Skip to content
New issue

Have a question about this project? Sign up for a free GitHub account to open an issue and contact its maintainers and the community.

By clicking “Sign up for GitHub”, you agree to our terms of service and privacy statement. We’ll occasionally send you account related emails.

Already on GitHub? Sign in to your account

Richcards #3287

Merged
merged 13 commits into from May 8, 2018
Merged

Richcards #3287

merged 13 commits into from May 8, 2018

Conversation

@bpedersen2
Copy link
Contributor

@bpedersen2 bpedersen2 commented Apr 4, 2018

Instead of using inline microdata, render the metadata as json-ld in the header.

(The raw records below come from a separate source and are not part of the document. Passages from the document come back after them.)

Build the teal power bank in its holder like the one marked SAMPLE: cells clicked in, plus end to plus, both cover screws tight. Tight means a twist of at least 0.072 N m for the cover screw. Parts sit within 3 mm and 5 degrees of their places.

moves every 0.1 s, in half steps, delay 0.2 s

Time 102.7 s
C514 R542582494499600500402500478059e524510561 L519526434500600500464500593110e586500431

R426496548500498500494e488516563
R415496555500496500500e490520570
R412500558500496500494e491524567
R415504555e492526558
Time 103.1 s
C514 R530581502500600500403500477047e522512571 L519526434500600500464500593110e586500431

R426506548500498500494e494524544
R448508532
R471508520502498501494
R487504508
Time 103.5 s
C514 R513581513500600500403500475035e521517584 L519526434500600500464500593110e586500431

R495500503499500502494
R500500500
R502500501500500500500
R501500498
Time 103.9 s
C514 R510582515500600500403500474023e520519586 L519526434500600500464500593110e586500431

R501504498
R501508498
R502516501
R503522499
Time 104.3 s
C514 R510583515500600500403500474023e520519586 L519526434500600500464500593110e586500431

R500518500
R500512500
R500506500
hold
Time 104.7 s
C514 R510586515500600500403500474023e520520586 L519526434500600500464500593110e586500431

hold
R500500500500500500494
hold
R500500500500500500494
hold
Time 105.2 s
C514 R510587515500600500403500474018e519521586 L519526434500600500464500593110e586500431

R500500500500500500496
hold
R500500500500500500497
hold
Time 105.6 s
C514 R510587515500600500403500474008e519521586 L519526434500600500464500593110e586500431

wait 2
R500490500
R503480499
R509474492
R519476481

The resulting data validates in the Google data testing tool with just warnings about missing option entries (mainly: "offers")

Fixes: #3269

@bpedersen2 bpedersen2 force-pushed the bpedersen2:richcards branch from 1958ae3 to 7adefe8 Apr 4, 2018
@bpedersen2
Copy link
Contributor Author

@bpedersen2 bpedersen2 commented Apr 4, 2018

This pull request fixes the meta data problems for all event types and is also safe in case a custom template overrides part of the content layout.

@ThiefMaster
Copy link
Member

@ThiefMaster ThiefMaster commented Apr 4, 2018

If this is as widely supported as the previous attributes I really like it. Much less messy than having attributes spread all over for sure.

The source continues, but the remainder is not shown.